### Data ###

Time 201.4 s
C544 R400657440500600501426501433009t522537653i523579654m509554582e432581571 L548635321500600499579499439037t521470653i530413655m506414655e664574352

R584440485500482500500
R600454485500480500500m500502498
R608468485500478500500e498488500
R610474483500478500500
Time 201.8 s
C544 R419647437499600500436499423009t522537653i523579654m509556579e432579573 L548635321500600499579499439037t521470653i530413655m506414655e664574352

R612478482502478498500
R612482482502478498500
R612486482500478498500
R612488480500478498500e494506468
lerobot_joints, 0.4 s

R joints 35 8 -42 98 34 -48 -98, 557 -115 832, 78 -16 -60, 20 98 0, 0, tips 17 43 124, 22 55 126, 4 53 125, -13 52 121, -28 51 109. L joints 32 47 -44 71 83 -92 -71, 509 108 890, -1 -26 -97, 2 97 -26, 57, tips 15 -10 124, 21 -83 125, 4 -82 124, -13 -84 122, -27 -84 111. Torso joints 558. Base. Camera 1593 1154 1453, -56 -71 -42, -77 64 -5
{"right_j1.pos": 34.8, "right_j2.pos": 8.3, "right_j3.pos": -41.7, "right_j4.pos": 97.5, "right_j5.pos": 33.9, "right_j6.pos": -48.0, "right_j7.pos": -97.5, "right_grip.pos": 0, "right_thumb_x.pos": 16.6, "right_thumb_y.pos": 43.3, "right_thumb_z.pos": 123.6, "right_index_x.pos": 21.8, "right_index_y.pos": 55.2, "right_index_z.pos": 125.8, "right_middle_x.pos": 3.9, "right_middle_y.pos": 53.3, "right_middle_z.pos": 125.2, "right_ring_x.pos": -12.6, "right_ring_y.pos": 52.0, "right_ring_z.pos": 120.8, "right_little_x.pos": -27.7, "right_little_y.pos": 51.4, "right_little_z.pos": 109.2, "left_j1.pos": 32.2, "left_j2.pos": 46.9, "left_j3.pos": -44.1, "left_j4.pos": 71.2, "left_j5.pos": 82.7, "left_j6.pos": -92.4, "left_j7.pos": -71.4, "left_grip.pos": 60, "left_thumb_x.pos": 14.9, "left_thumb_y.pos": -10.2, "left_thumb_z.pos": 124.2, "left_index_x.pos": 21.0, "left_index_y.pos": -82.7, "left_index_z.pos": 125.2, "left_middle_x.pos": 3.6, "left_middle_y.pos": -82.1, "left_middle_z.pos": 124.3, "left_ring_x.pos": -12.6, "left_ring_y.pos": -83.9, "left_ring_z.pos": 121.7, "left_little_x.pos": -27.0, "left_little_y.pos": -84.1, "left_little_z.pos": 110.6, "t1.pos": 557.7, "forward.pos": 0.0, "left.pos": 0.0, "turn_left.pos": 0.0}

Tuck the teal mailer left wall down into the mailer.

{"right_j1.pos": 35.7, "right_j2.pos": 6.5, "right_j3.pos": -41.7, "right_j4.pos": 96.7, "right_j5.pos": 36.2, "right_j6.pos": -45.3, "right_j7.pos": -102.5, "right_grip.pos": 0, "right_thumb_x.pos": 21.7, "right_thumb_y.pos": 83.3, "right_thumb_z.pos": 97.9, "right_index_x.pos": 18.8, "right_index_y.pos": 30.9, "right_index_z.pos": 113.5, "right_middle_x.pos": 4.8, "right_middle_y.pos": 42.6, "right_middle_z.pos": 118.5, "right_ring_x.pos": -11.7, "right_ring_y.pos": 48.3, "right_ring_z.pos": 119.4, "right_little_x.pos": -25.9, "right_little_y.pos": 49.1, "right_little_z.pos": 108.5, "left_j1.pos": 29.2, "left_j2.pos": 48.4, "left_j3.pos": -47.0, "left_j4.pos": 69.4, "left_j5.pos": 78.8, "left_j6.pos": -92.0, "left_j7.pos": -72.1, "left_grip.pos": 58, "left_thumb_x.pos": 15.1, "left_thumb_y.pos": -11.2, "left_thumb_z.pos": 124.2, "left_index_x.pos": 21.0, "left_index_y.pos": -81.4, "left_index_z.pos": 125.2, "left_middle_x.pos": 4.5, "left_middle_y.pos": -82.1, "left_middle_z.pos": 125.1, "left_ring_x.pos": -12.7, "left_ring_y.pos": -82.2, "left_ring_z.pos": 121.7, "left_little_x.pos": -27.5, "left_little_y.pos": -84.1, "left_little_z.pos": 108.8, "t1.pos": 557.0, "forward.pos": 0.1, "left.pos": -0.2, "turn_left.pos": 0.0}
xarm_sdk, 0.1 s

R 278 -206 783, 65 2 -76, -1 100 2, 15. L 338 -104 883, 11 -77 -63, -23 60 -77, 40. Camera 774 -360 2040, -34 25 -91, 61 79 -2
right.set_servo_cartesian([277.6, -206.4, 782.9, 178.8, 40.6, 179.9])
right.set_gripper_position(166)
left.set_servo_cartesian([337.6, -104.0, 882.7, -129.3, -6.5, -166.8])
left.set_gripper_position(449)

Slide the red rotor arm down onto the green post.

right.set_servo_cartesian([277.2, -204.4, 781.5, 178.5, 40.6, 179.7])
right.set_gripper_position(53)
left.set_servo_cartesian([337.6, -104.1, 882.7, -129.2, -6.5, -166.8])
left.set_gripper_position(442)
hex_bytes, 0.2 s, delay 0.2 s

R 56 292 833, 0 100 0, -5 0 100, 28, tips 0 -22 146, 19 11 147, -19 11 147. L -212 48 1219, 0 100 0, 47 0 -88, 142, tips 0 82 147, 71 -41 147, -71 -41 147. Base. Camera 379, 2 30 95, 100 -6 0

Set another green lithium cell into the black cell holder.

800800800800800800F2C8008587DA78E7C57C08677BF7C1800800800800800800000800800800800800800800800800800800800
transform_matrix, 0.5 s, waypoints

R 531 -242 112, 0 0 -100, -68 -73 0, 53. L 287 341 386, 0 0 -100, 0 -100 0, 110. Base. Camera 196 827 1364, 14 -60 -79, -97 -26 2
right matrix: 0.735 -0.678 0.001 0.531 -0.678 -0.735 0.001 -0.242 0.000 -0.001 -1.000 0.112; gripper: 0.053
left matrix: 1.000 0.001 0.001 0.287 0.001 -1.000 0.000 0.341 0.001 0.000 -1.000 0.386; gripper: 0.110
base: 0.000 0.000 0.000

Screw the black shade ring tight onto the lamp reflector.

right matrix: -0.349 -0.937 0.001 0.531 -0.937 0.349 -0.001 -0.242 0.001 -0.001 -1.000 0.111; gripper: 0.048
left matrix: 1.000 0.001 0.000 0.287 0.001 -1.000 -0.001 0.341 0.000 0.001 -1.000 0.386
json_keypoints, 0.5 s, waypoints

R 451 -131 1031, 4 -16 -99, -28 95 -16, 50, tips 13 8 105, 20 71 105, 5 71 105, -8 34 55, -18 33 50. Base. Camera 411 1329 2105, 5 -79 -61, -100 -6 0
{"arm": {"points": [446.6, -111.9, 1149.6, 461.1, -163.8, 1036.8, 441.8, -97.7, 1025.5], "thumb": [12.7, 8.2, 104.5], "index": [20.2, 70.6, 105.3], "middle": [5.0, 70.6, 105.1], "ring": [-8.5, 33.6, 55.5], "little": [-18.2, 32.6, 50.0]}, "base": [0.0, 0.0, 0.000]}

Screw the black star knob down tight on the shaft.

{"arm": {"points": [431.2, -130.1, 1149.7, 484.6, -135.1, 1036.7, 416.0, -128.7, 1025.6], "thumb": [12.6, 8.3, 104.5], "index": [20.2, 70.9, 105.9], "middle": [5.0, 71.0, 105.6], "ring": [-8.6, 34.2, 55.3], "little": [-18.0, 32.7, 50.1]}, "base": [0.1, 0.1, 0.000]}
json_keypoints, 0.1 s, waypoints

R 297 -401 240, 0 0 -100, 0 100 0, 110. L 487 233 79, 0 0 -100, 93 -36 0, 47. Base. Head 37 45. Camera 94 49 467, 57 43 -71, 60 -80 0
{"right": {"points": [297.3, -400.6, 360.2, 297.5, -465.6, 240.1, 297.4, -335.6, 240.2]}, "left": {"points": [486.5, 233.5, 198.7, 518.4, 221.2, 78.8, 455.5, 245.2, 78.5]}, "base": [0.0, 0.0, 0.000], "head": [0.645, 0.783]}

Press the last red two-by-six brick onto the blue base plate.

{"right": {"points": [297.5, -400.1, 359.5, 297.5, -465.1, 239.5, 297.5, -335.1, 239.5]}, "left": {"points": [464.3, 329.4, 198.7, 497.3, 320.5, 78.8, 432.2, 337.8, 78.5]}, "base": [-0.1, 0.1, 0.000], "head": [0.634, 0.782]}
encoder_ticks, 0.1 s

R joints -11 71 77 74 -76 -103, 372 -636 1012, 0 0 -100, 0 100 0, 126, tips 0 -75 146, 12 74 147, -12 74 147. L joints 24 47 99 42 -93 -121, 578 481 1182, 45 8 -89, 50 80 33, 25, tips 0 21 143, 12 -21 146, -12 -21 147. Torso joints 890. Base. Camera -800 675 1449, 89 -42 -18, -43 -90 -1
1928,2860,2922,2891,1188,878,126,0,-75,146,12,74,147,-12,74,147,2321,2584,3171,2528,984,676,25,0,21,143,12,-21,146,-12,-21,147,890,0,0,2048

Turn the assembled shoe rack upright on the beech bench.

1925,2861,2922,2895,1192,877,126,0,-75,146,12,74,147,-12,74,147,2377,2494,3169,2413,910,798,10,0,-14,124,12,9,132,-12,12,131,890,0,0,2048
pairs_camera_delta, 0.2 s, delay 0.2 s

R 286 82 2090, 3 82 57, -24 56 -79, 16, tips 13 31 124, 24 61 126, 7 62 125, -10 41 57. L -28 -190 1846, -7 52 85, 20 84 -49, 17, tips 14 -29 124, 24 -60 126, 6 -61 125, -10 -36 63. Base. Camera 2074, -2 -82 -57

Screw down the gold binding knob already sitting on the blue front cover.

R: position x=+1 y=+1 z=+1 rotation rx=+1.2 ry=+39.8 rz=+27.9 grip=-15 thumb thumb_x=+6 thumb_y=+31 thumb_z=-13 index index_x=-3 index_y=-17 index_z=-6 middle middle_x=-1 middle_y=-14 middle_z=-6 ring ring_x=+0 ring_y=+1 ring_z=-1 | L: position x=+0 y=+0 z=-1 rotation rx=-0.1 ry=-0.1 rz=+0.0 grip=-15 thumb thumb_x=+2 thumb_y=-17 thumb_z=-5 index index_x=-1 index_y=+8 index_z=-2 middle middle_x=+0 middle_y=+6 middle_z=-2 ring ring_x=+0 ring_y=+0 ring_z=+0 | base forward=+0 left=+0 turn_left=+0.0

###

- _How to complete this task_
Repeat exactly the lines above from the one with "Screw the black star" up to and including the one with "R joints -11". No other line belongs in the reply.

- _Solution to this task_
Screw the black star knob down tight on the shaft.

{"arm": {"points": [431.2, -130.1, 1149.7, 484.6, -135.1, 1036.7, 416.0, -128.7, 1025.6], "thumb": [12.6, 8.3, 104.5], "index": [20.2, 70.9, 105.9], "middle": [5.0, 71.0, 105.6], "ring": [-8.6, 34.2, 55.3], "little": [-18.0, 32.7, 50.1]}, "base": [0.1, 0.1, 0.000]}
json_keypoints, 0.1 s, waypoints

R 297 -401 240, 0 0 -100, 0 100 0, 110. L 487 233 79, 0 0 -100, 93 -36 0, 47. Base. Head 37 45. Camera 94 49 467, 57 43 -71, 60 -80 0
{"right": {"points": [297.3, -400.6, 360.2, 297.5, -465.6, 240.1, 297.4, -335.6, 240.2]}, "left": {"points": [486.5, 233.5, 198.7, 518.4, 221.2, 78.8, 455.5, 245.2, 78.5]}, "base": [0.0, 0.0, 0.000], "head": [0.645, 0.783]}

Press the last red two-by-six brick onto the blue base plate.

{"right": {"points": [297.5, -400.1, 359.5, 297.5, -465.1, 239.5, 297.5, -335.1, 239.5]}, "left": {"points": [464.3, 329.4, 198.7, 497.3, 320.5, 78.8, 432.2, 337.8, 78.5]}, "base": [-0.1, 0.1, 0.000], "head": [0.634, 0.782]}
encoder_ticks, 0.1 s

R joints -11 71 77 74 -76 -103, 372 -636 1012, 0 0 -100, 0 100 0, 126, tips 0 -75 146, 12 74 147, -12 74 147. L joints 24 47 99 42 -93 -121, 578 481 1182, 45 8 -89, 50 80 33, 25, tips 0 21 143, 12 -21 146, -12 -21 147. Torso joints 890. Base. Camera -800 675 1449, 89 -42 -18, -43 -90 -1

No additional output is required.